Не иметь старшему сыну Джона семейной летописи - Джон лишь седьмой в семье
— Вот отметка о моем рождении, — сказал Джеймс и показал на запись в книге, а потом перевернул с полсотни страниц назад и ткнул пальцем в другое место. — А вот— мой отец. Он был последним, родившимся в России. Это от него я знаю эти слова. — Дрэнэке, врэнэке, брэнэке! — еще раз, сейчас совершенно серьезно произнес доктор.
Я во все глаза смотрел в книгу. Под записью о рождении в 1904 году некого младенца Самуила после нескольких непонятных фраз явственно читалось слово... Minsk.
— Он, что же, родился в Минске? — осторожно спросил я у розовощекого старца. — Совершенно верно, — ответил тот. — Это было время, когда меннониты выбирались из России, потому что нас пытались заставить служить в армии. Мы ехали к морю, чтобы оттуда на корабле отправиться в Америку. Моя бабушка была беременна. Роды случились, когда мы подъезжали к Минску, и семья вынуждена была сделать остановку на несколько месяцев.
Дети Джона и Марты не знают, что они минчане
Наверное, мое лицо выражало такое изумление, что до сих пор молчавший Джон поинтересовался, какое я имею отношение к Минску.

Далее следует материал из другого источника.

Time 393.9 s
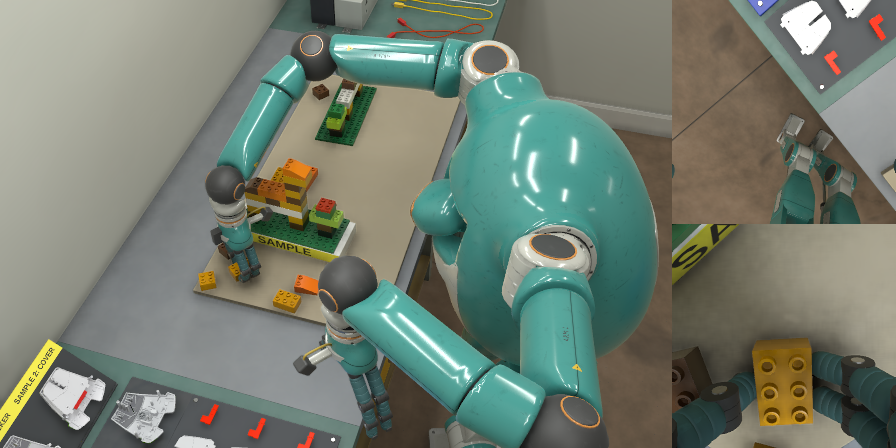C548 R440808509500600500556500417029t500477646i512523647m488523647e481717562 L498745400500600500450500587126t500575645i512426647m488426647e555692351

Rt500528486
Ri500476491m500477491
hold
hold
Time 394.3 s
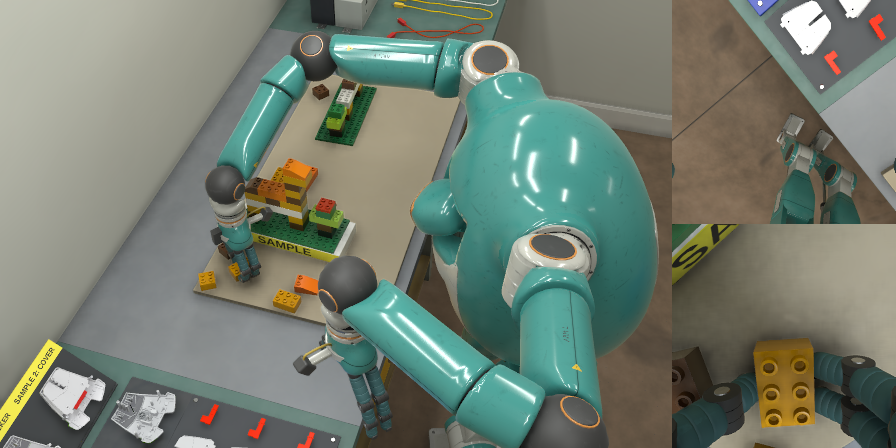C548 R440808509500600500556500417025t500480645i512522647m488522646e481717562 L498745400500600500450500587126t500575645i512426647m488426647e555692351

Пока я рассказывал о своем городе на столе появилась вторая тарелка фруктов.
— Срэбрэнэке, — неожиданно сказал розовощекий доктор и, не дав мне времени полюбопытствовать, что значит новое слово, ткнул пальцем в книгу.
Чуть ниже места рождения было записано местожительства — деревня Серебрянка.
— Бабушка рассказывала, что двухэтажный дом, в котором они жили, стоял прямо у реки, — подытожил он.
Оправившись от изумления, я спросил разрешения сфотографировать запись о рождении столь необычного минчанина, но старец так посмотрел на меня, что я поспешил упрятать фотоаппарат в футляр.
Облик Толстого неслучаен: толстовцы взяли многое от меннонитов
Перед уходом я не удержался и спросил:
— Вам никогда не говорили, что вы похожи на Льва Толстого? — Кто это? — поинтересовался доктор.
И когда я рассказал ему о великом русском писателе, он приподнял шляпу и задумчиво произнес:
— Я прочел за жизнь, наверное, две тысячи книг. Но в мире всегда остается столько неизвестного!
Утром следующего дня я попрощался с гостеприимными меннонитами и отправился к индейцам майя. Там я узнал все необходимое о конце света, но, как вы, наверное, слышали, в тот раз он так и не состоялся.
Где-то здесь, у реки, стоял двухэтажный дом, в котором родился Самуил-минчанин. Ни следа не осталось!